The reason why xargs was suggested was so the following type of operation
could be executed without fork/execing a grep for every file.

	find . [args] -print -exec grep [RE] {} ";"

Xargs will use the following structure AND process as many files
as it can in a single iteration:

	find . [args] -print | xargs grep [RE]

So your solution would be somewhat less effecient than using the 
find to exec the grep itself, since you would require a pipe,
a shell, and then the fork/exec FOR every file.



-- 
+-----------------------------------------------------------------------+
| Conor P. Cahill     uunet!virtech!cpcahil      	703-430-9247	!
| Virtual Technologies Inc.,    P. O. Box 876,   Sterling, VA 22170     |
+-----------------------------------------------------------------------+

deboor@buddy.Berkeley.EDU (Adam R de Boor) (09/04/89)

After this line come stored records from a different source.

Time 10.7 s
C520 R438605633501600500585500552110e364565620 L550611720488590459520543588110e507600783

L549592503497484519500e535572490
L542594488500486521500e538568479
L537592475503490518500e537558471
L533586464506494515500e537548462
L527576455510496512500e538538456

Shell scripts 201 (Graduate level :)

#!/bin/sh -
args=""
while read arg; do
	args="$args $arg"
done
$* $args


Problems with args like -m'this thing has spaces' when given to the above
script are left as an exercise for the reader.

While the lecturer in SS101 was wrong in his solution of the problem (or
perhaps misunderstood the problem itself), his contention that xargs can
be solved with a rudimentary shell script is correct, q.e.d. (or some
similar abbreviation, hee hee)

a

dce@Solbourne.COM (David Elliott) (09/04/89)

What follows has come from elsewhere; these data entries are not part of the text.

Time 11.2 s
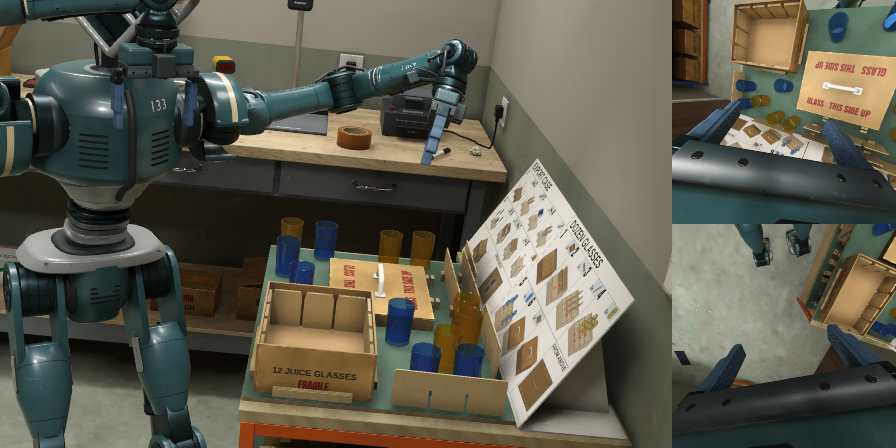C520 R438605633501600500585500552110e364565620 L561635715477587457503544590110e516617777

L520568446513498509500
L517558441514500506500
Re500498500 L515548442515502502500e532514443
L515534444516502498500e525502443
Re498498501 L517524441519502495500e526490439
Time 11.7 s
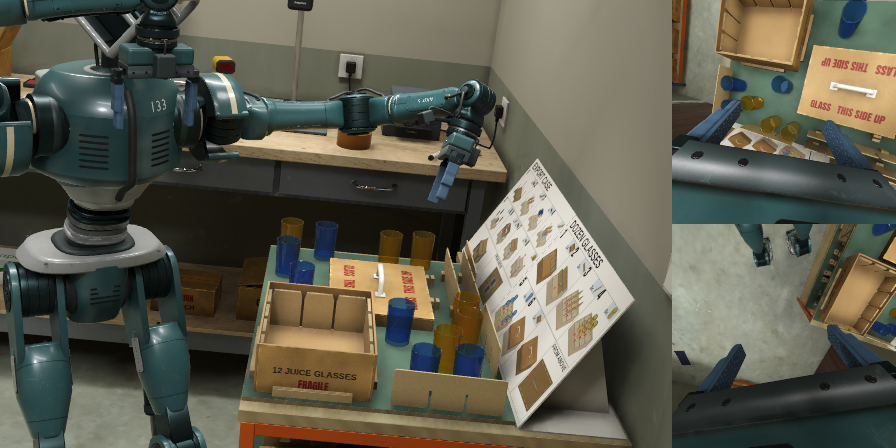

In article <4026@buengc.BU.EDU> bph@buengc.bu.edu (Blair P. Houghton) writes:
>Okay, kids.  Shell script 101 is now in session.
>
>Try this, after putting  it in a file and turning on the execute flag.
>
>    while read arrrrg
>    do
>	    $* $arrrrg
>    done

What if one of the members of $* or $arrrrg contains spaces?

If you're going to be pedantic, at least be correct ;-)

	eval ${1+"$@"} "$arrrrg"

-- 
David Elliott		dce@Solbourne.COM
			...!{uunet,boulder,nbires,sun}!stan!dce

"We don't do this because we love you or like you...we don't even know you!"

cpcahil@virtech.UUCP (Conor P. Cahill) (09/04/89)

In article <16816@pasteur.Berkeley.EDU>, deboor@buddy.Berkeley.EDU (Adam R de Boor) writes:
> 
> Shell scripts 201 (Graduate level :)
> 
> #!/bin/sh -
> args=""
> while read arg; do
> 	args="$args $arg"
> done
> $* $args

Yet another non-solution.  This one does not handle the problem where the
list of arguments exceeds the maximum length (usually 5120 bytes). 

Also there is a dependency that the args variable in the while loop is 
available outside the loop.  I have found that this is not always true 
due to the fact that the while loop may be implemented using a sub-shell.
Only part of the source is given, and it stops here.